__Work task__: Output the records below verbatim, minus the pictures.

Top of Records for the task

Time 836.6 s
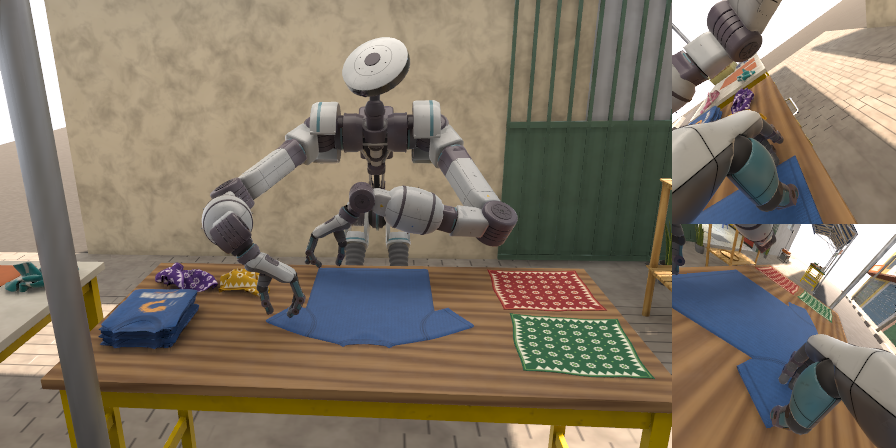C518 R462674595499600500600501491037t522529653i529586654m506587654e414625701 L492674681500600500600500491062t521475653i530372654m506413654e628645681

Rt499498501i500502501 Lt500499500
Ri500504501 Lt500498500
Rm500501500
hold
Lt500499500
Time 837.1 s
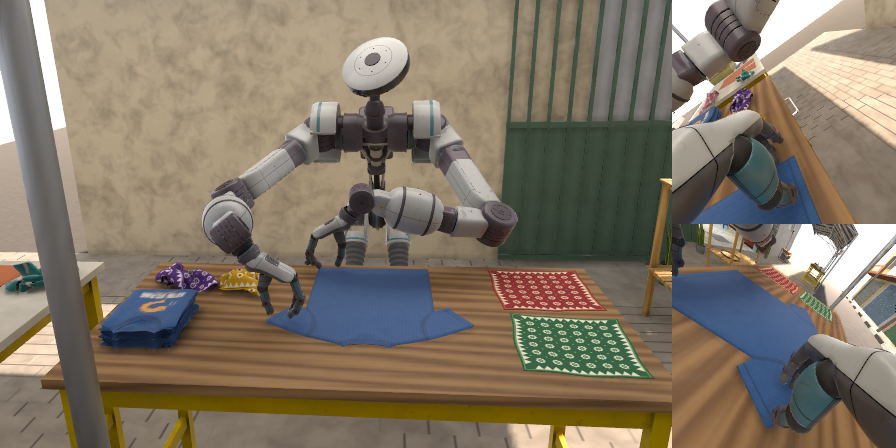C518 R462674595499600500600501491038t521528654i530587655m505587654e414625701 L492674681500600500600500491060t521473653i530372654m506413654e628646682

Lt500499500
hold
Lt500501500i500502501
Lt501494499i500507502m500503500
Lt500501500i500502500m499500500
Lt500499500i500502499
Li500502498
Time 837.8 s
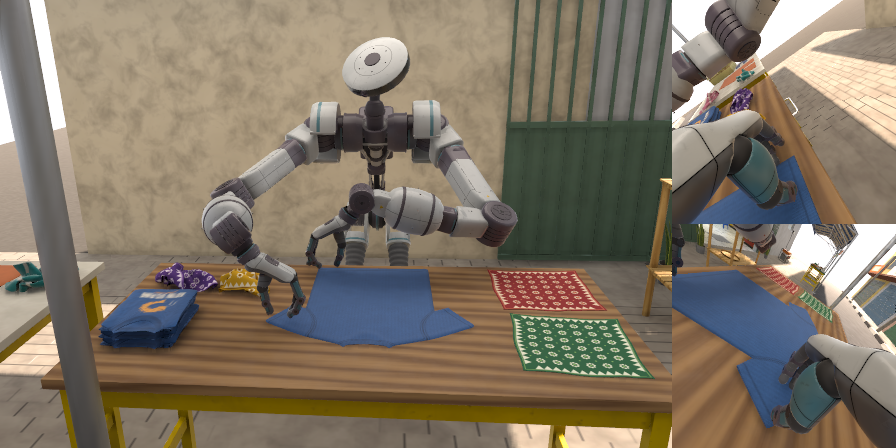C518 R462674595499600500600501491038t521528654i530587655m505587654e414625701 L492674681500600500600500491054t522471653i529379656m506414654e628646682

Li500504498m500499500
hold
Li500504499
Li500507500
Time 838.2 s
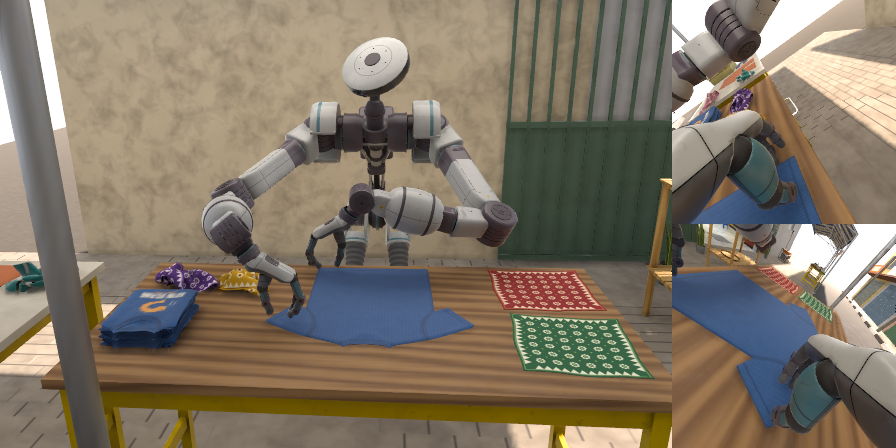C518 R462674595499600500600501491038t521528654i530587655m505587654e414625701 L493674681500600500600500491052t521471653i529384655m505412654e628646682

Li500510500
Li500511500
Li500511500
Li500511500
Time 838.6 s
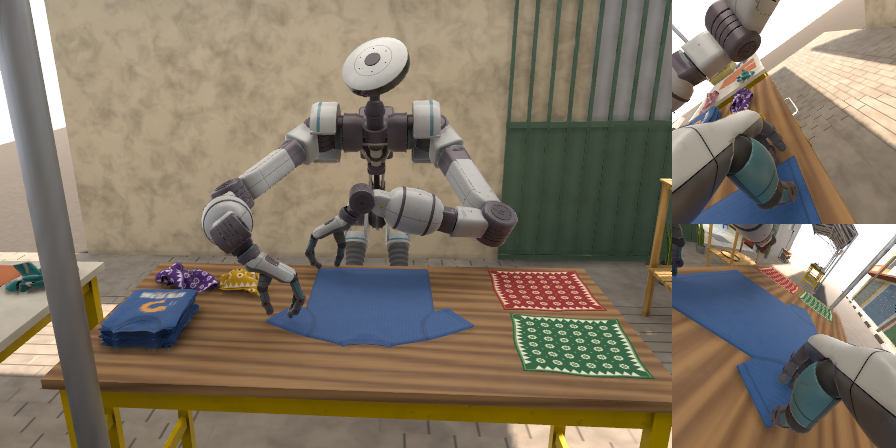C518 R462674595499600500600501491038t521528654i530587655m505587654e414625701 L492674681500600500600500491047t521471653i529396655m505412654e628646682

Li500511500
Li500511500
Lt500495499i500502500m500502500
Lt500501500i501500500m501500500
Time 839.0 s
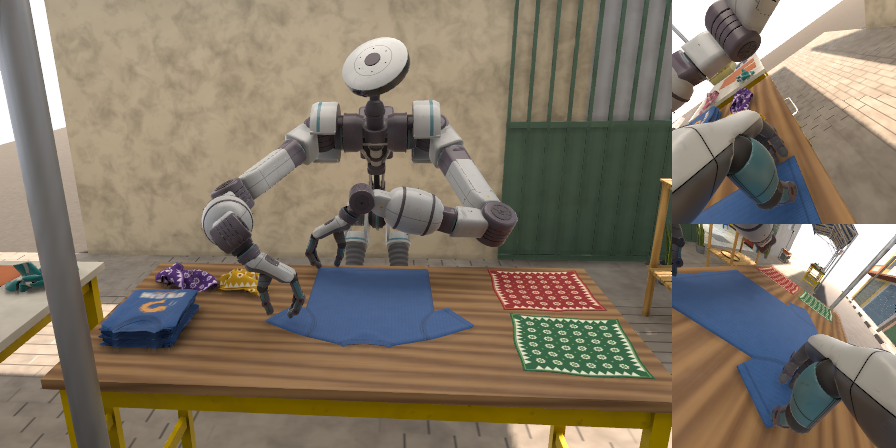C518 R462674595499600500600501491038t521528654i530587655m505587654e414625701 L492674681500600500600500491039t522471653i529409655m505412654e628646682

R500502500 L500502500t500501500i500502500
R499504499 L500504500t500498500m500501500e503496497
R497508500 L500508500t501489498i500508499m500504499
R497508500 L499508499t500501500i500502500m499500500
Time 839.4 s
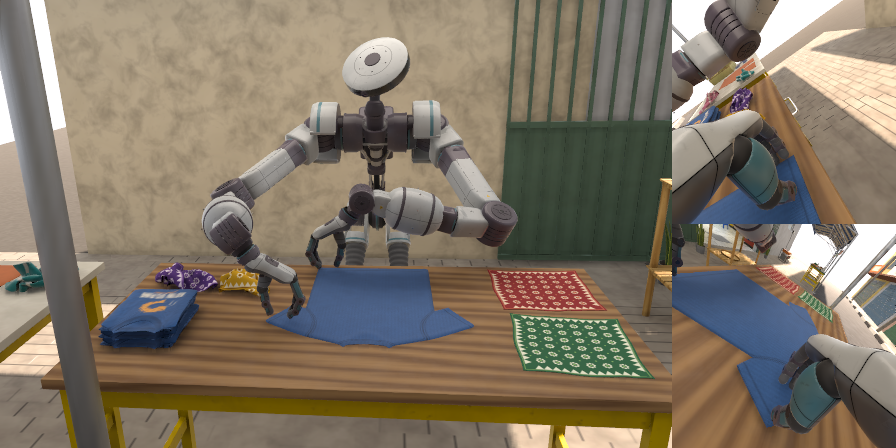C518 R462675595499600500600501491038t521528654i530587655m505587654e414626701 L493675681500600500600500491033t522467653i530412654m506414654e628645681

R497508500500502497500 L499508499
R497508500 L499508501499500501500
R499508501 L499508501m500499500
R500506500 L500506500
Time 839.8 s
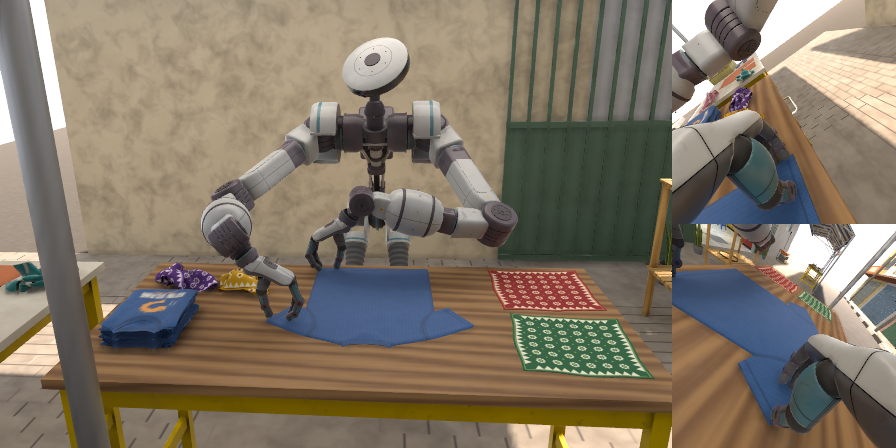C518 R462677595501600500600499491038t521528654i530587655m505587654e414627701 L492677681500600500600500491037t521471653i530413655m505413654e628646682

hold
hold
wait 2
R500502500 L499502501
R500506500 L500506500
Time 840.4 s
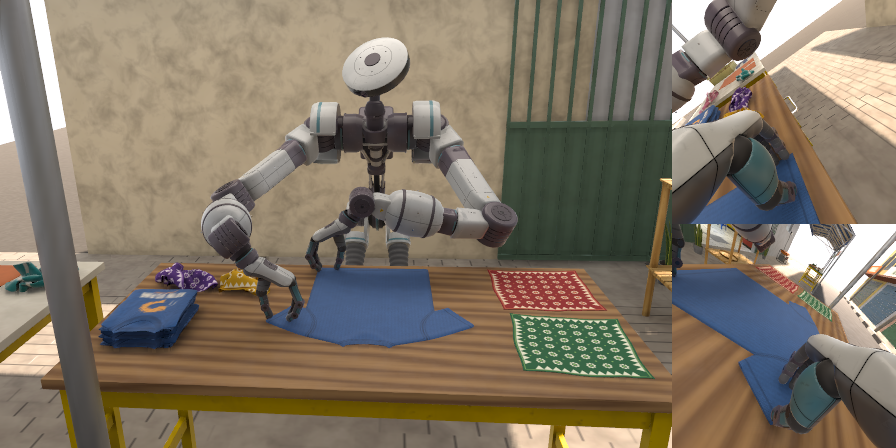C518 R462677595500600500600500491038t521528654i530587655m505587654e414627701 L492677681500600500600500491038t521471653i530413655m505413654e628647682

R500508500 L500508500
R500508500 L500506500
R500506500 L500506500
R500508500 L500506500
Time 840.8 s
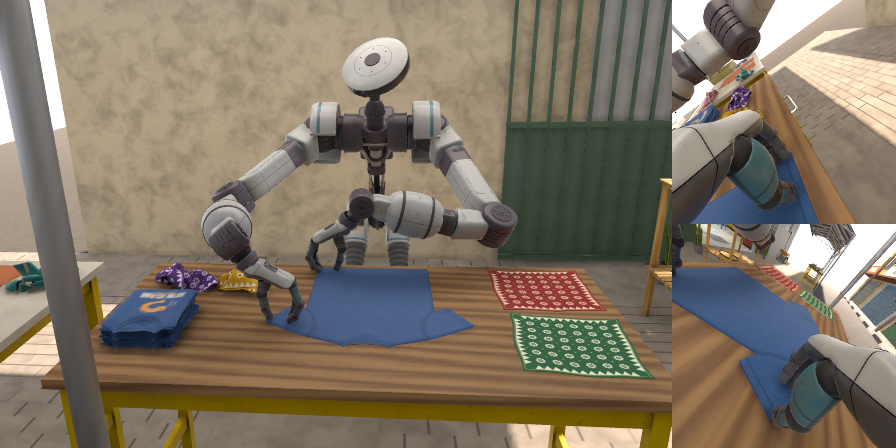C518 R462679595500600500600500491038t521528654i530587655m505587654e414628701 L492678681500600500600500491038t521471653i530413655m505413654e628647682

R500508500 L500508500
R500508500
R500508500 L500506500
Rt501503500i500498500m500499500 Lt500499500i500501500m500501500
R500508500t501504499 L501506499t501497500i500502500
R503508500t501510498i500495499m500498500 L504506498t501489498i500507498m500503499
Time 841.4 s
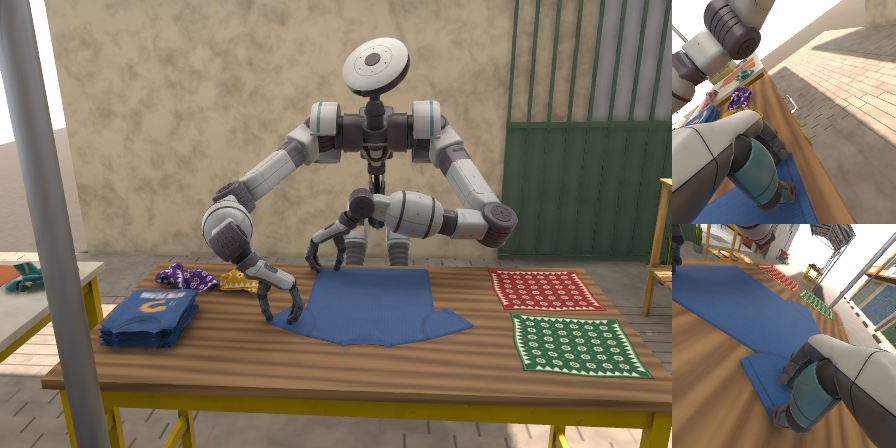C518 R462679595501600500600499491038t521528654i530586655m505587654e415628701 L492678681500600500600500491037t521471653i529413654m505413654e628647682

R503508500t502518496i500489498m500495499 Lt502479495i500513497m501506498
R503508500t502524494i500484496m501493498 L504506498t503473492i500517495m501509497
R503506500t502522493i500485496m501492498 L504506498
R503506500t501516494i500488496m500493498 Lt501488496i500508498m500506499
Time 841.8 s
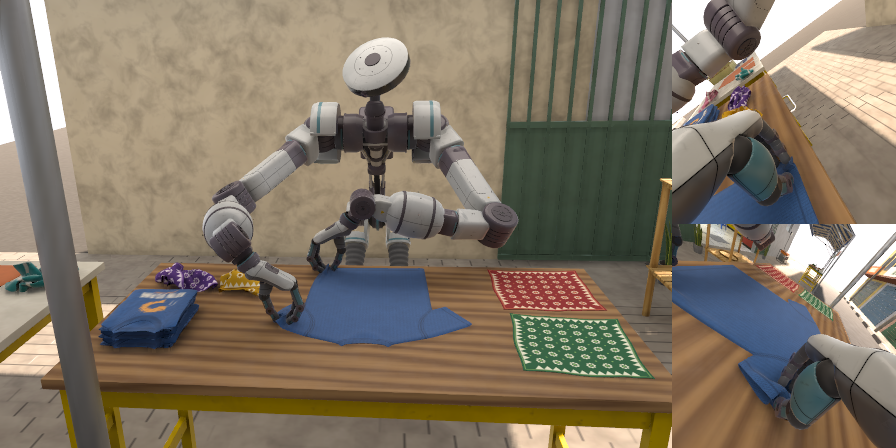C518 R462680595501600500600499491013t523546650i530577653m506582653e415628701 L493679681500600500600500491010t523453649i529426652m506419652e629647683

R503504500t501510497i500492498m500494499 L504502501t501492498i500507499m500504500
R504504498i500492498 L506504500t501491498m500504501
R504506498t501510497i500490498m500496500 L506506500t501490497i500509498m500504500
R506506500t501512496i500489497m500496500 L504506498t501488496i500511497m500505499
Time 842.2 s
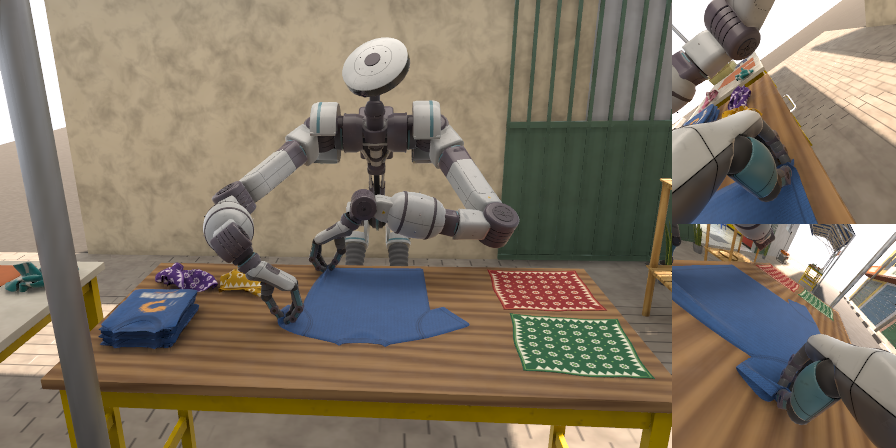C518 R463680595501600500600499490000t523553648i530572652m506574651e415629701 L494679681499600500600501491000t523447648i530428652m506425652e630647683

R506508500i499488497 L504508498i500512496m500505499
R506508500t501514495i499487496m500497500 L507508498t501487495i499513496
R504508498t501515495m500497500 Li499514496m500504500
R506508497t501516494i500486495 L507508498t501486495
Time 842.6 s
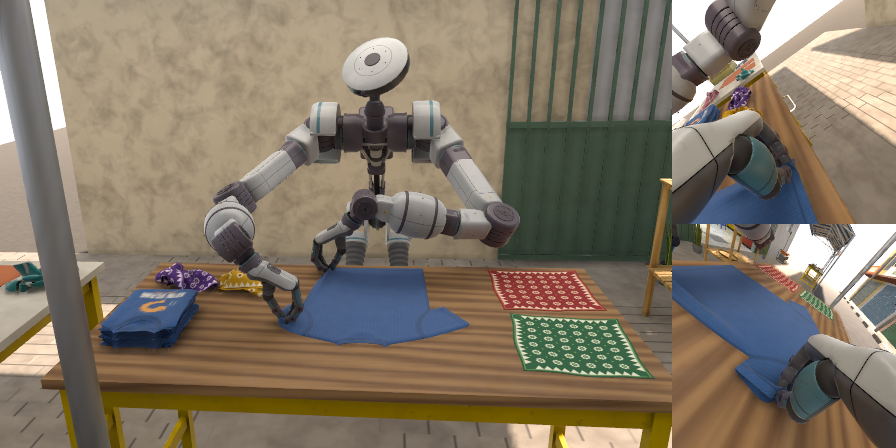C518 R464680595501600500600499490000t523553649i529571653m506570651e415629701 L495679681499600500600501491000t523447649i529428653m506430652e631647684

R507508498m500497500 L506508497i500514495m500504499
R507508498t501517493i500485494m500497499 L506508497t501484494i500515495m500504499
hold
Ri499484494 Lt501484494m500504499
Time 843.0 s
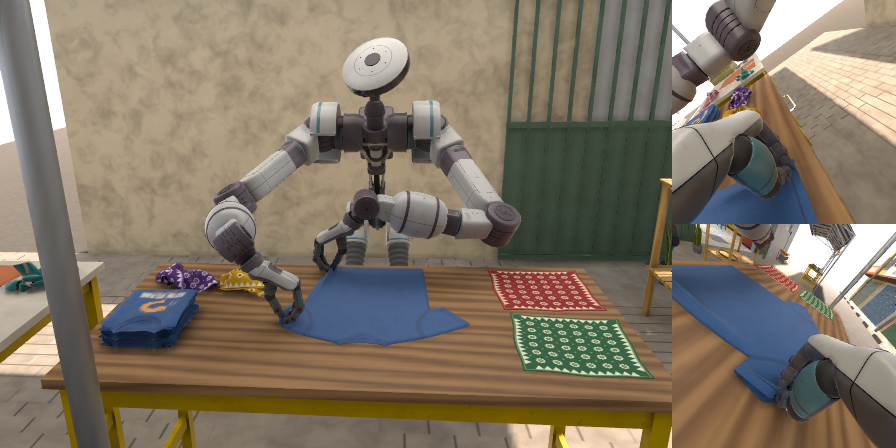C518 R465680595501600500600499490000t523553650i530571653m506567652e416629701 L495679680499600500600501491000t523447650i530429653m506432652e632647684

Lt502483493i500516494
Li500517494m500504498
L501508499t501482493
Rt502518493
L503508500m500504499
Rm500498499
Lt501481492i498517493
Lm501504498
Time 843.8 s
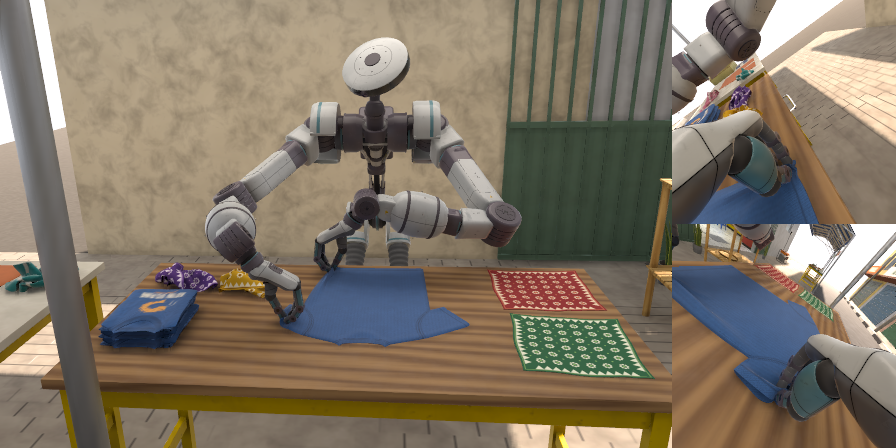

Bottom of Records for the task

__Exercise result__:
Time 836.6 s
C518 R462674595499600500600501491037t522529653i529586654m506587654e414625701 L492674681500600500600500491062t521475653i530372654m506413654e628645681

Rt499498501i500502501 Lt500499500
Ri500504501 Lt500498500
Rm500501500
hold
Lt500499500
Time 837.1 s
C518 R462674595499600500600501491038t521528654i530587655m505587654e414625701 L492674681500600500600500491060t521473653i530372654m506413654e628646682

Lt500499500
hold
Lt500501500i500502501
Lt501494499i500507502m500503500
Lt500501500i500502500m499500500
Lt500499500i500502499
Li500502498
Time 837.8 s
C518 R462674595499600500600501491038t521528654i530587655m505587654e414625701 L492674681500600500600500491054t522471653i529379656m506414654e628646682

Li500504498m500499500
hold
Li500504499
Li500507500
Time 838.2 s
C518 R462674595499600500600501491038t521528654i530587655m505587654e414625701 L493674681500600500600500491052t521471653i529384655m505412654e628646682

Li500510500
Li500511500
Li500511500
Li500511500
Time 838.6 s
C518 R462674595499600500600501491038t521528654i530587655m505587654e414625701 L492674681500600500600500491047t521471653i529396655m505412654e628646682

Li500511500
Li500511500
Lt500495499i500502500m500502500
Lt500501500i501500500m501500500
Time 839.0 s
C518 R462674595499600500600501491038t521528654i530587655m505587654e414625701 L492674681500600500600500491039t522471653i529409655m505412654e628646682

R500502500 L500502500t500501500i500502500
R499504499 L500504500t500498500m500501500e503496497
R497508500 L500508500t501489498i500508499m500504499
R497508500 L499508499t500501500i500502500m499500500
Time 839.4 s
C518 R462675595499600500600501491038t521528654i530587655m505587654e414626701 L493675681500600500600500491033t522467653i530412654m506414654e628645681

R497508500500502497500 L499508499
R497508500 L499508501499500501500
R499508501 L499508501m500499500
R500506500 L500506500
Time 839.8 s
C518 R462677595501600500600499491038t521528654i530587655m505587654e414627701 L492677681500600500600500491037t521471653i530413655m505413654e628646682

hold
hold
wait 2
R500502500 L499502501
R500506500 L500506500
Time 840.4 s
C518 R462677595500600500600500491038t521528654i530587655m505587654e414627701 L492677681500600500600500491038t521471653i530413655m505413654e628647682

R500508500 L500508500
R500508500 L500506500
R500506500 L500506500
R500508500 L500506500
Time 840.8 s
C518 R462679595500600500600500491038t521528654i530587655m505587654e414628701 L492678681500600500600500491038t521471653i530413655m505413654e628647682

R500508500 L500508500
R500508500
R500508500 L500506500
Rt501503500i500498500m500499500 Lt500499500i500501500m500501500
R500508500t501504499 L501506499t501497500i500502500
R503508500t501510498i500495499m500498500 L504506498t501489498i500507498m500503499
Time 841.4 s
C518 R462679595501600500600499491038t521528654i530586655m505587654e415628701 L492678681500600500600500491037t521471653i529413654m505413654e628647682

R503508500t502518496i500489498m500495499 Lt502479495i500513497m501506498
R503508500t502524494i500484496m501493498 L504506498t503473492i500517495m501509497
R503506500t502522493i500485496m501492498 L504506498
R503506500t501516494i500488496m500493498 Lt501488496i500508498m500506499
Time 841.8 s
C518 R462680595501600500600499491013t523546650i530577653m506582653e415628701 L493679681500600500600500491010t523453649i529426652m506419652e629647683

R503504500t501510497i500492498m500494499 L504502501t501492498i500507499m500504500
R504504498i500492498 L506504500t501491498m500504501
R504506498t501510497i500490498m500496500 L506506500t501490497i500509498m500504500
R506506500t501512496i500489497m500496500 L504506498t501488496i500511497m500505499
Time 842.2 s
C518 R463680595501600500600499490000t523553648i530572652m506574651e415629701 L494679681499600500600501491000t523447648i530428652m506425652e630647683

R506508500i499488497 L504508498i500512496m500505499
R506508500t501514495i499487496m500497500 L507508498t501487495i499513496
R504508498t501515495m500497500 Li499514496m500504500
R506508497t501516494i500486495 L507508498t501486495
Time 842.6 s
C518 R464680595501600500600499490000t523553649i529571653m506570651e415629701 L495679681499600500600501491000t523447649i529428653m506430652e631647684

R507508498m500497500 L506508497i500514495m500504499
R507508498t501517493i500485494m500497499 L506508497t501484494i500515495m500504499
hold
Ri499484494 Lt501484494m500504499
Time 843.0 s
C518 R465680595501600500600499490000t523553650i530571653m506567652e416629701 L495679680499600500600501491000t523447650i530429653m506432652e632647684

Lt502483493i500516494
Li500517494m500504498
L501508499t501482493
Rt502518493
L503508500m500504499
Rm500498499
Lt501481492i498517493
Lm501504498
Time 843.8 s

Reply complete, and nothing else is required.